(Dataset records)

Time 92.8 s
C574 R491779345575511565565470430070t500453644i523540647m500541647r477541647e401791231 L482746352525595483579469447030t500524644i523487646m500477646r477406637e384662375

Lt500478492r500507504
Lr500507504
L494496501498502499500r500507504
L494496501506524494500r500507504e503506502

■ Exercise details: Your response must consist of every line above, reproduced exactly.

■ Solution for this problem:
Time 92.8 s
C574 R491779345575511565565470430070t500453644i523540647m500541647r477541647e401791231 L482746352525595483579469447030t500524644i523487646m500477646r477406637e384662375

Lt500478492r500507504
Lr500507504
L494496501498502499500r500507504
L494496501506524494500r500507504e503506502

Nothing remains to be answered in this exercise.